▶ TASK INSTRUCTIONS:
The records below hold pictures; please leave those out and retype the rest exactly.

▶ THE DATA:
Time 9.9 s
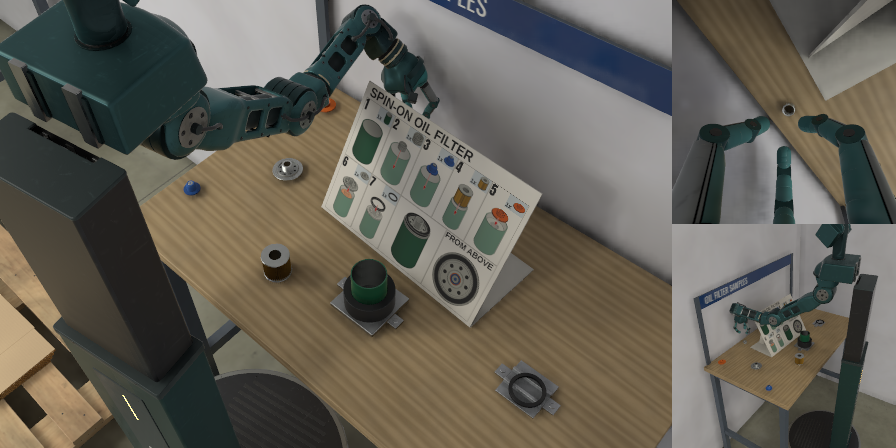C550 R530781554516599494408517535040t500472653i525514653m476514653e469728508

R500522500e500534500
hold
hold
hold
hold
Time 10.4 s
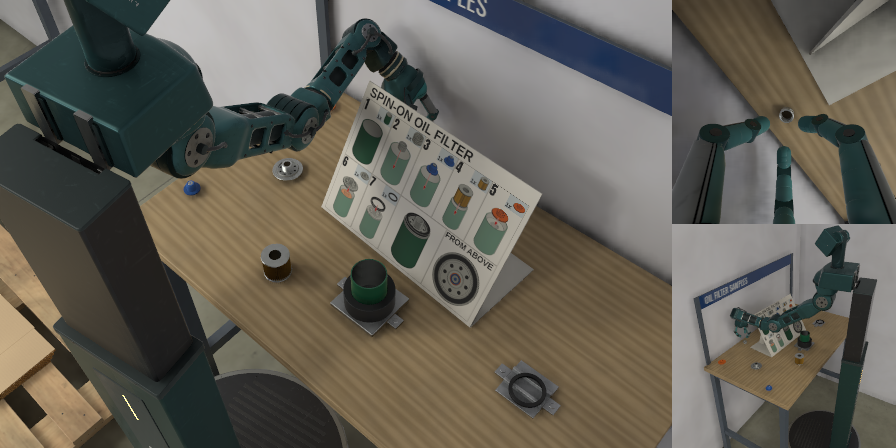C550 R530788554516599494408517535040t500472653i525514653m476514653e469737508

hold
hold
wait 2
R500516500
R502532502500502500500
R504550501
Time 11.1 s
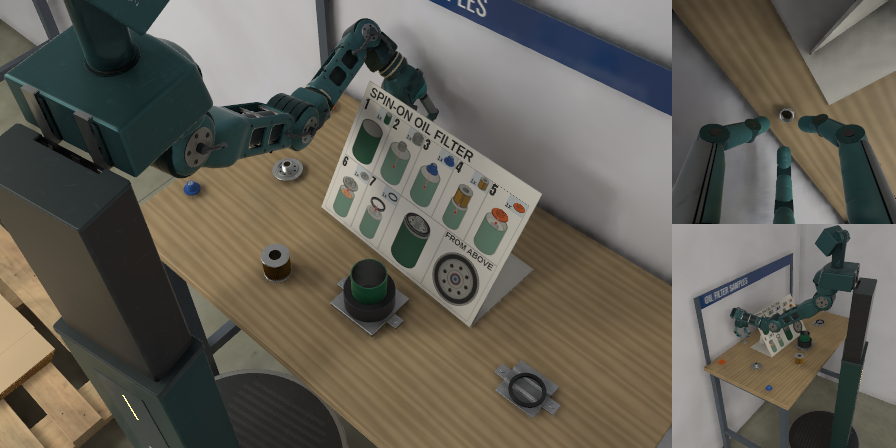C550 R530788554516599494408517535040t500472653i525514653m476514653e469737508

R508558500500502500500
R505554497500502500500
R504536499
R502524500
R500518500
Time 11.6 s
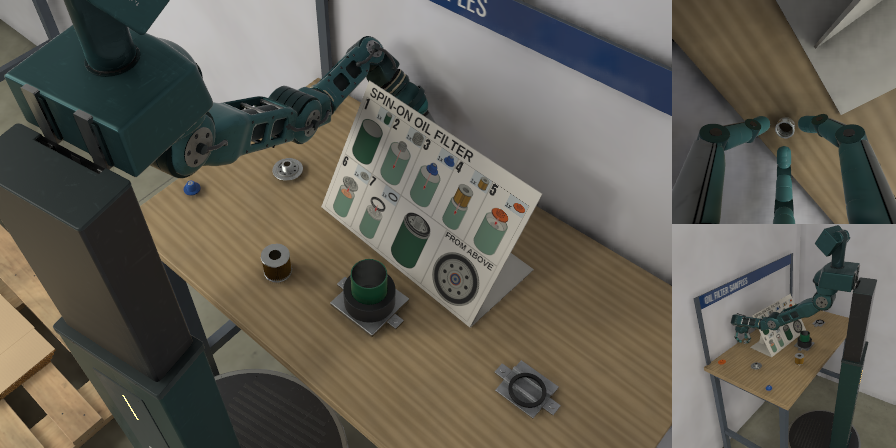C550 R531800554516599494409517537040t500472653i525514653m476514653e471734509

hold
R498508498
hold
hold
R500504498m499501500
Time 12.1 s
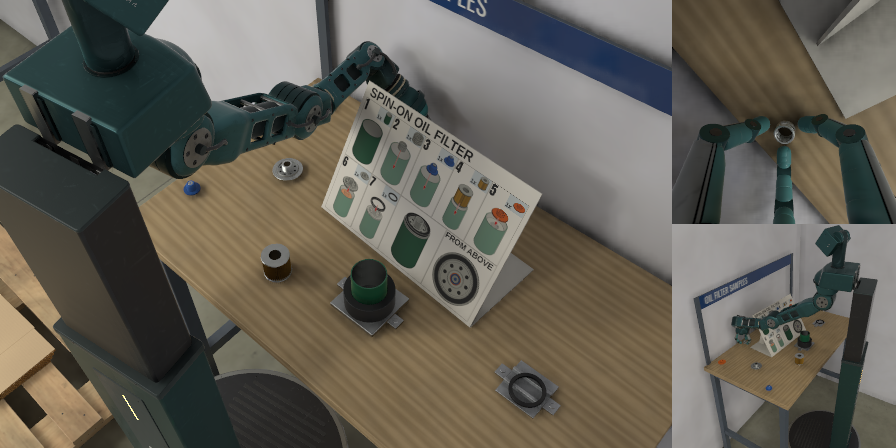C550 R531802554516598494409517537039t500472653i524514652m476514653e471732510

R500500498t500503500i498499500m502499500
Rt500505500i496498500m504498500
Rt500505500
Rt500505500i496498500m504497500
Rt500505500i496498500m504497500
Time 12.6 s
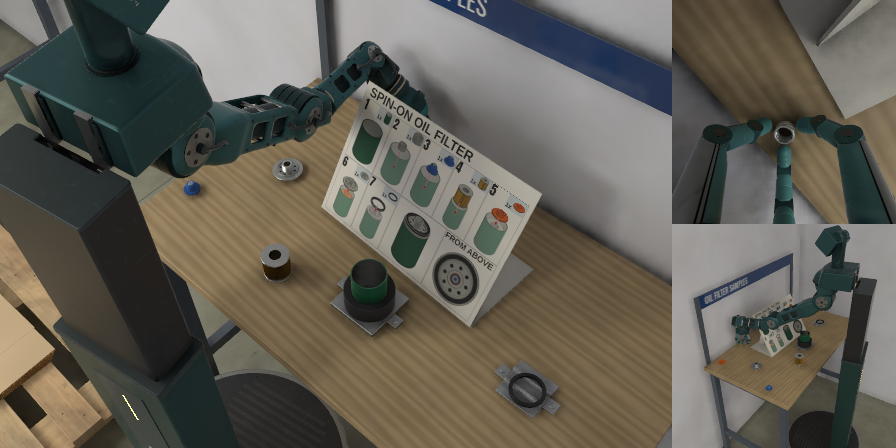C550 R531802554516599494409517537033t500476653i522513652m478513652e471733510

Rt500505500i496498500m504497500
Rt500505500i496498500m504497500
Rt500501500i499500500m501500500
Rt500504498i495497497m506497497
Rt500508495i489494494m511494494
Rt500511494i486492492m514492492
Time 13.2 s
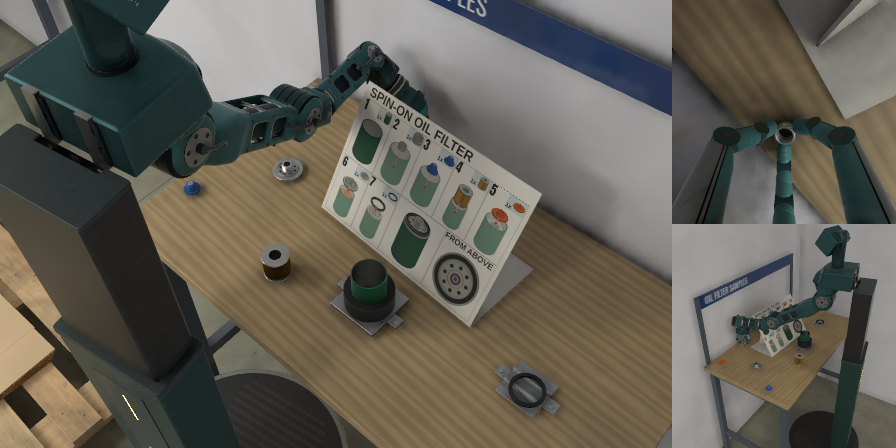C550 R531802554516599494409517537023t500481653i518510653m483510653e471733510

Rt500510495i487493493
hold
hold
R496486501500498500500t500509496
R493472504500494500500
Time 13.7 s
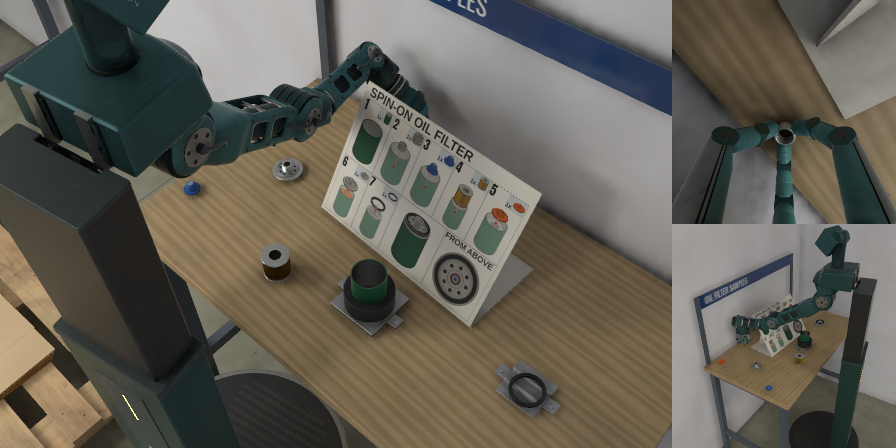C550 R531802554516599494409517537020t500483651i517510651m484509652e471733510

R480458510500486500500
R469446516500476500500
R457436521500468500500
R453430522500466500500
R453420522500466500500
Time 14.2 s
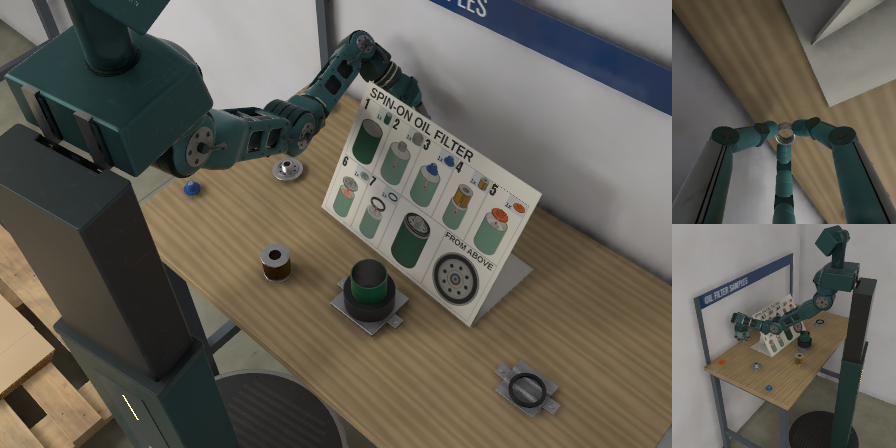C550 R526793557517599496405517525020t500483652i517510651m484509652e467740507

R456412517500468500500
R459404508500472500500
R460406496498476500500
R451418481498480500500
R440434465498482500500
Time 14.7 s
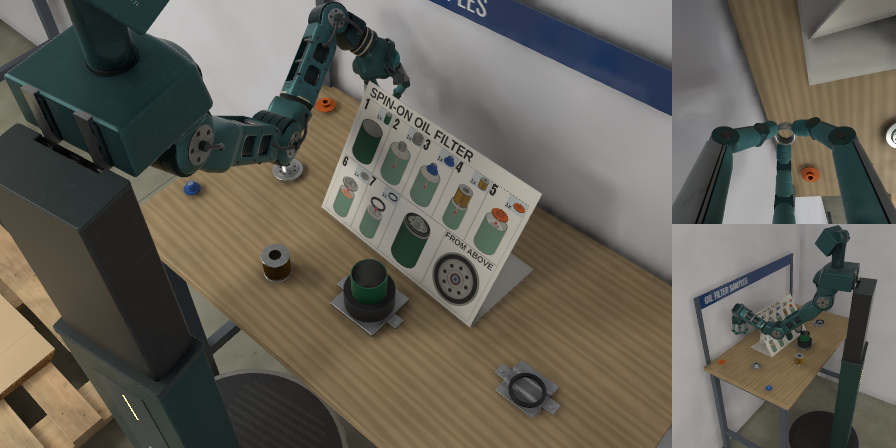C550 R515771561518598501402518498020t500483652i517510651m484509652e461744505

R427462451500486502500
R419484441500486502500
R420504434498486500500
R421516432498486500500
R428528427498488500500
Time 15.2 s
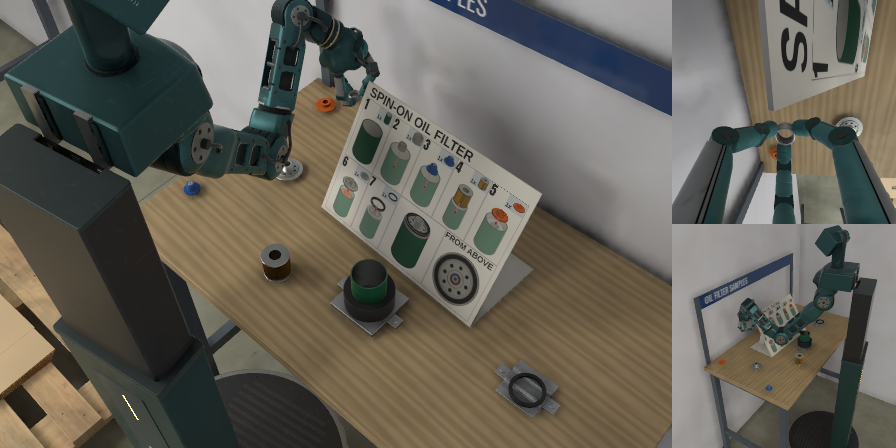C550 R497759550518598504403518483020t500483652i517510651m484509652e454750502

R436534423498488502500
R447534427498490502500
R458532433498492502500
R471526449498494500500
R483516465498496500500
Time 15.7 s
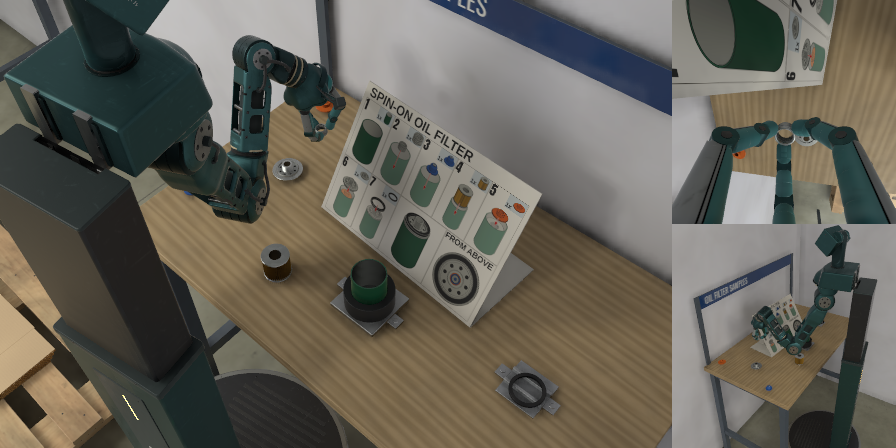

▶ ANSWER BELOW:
Time 9.9 s
C550 R530781554516599494408517535040t500472653i525514653m476514653e469728508

R500522500e500534500
hold
hold
hold
hold
Time 10.4 s
C550 R530788554516599494408517535040t500472653i525514653m476514653e469737508

hold
hold
wait 2
R500516500
R502532502500502500500
R504550501
Time 11.1 s
C550 R530788554516599494408517535040t500472653i525514653m476514653e469737508

R508558500500502500500
R505554497500502500500
R504536499
R502524500
R500518500
Time 11.6 s
C550 R531800554516599494409517537040t500472653i525514653m476514653e471734509

hold
R498508498
hold
hold
R500504498m499501500
Time 12.1 s
C550 R531802554516598494409517537039t500472653i524514652m476514653e471732510

R500500498t500503500i498499500m502499500
Rt500505500i496498500m504498500
Rt500505500
Rt500505500i496498500m504497500
Rt500505500i496498500m504497500
Time 12.6 s
C550 R531802554516599494409517537033t500476653i522513652m478513652e471733510

Rt500505500i496498500m504497500
Rt500505500i496498500m504497500
Rt500501500i499500500m501500500
Rt500504498i495497497m506497497
Rt500508495i489494494m511494494
Rt500511494i486492492m514492492
Time 13.2 s
C550 R531802554516599494409517537023t500481653i518510653m483510653e471733510

Rt500510495i487493493
hold
hold
R496486501500498500500t500509496
R493472504500494500500
Time 13.7 s
C550 R531802554516599494409517537020t500483651i517510651m484509652e471733510

R480458510500486500500
R469446516500476500500
R457436521500468500500
R453430522500466500500
R453420522500466500500
Time 14.2 s
C550 R526793557517599496405517525020t500483652i517510651m484509652e467740507

R456412517500468500500
R459404508500472500500
R460406496498476500500
R451418481498480500500
R440434465498482500500
Time 14.7 s
C550 R515771561518598501402518498020t500483652i517510651m484509652e461744505

R427462451500486502500
R419484441500486502500
R420504434498486500500
R421516432498486500500
R428528427498488500500
Time 15.2 s
C550 R497759550518598504403518483020t500483652i517510651m484509652e454750502

R436534423498488502500
R447534427498490502500
R458532433498492502500
R471526449498494500500
R483516465498496500500
Time 15.7 s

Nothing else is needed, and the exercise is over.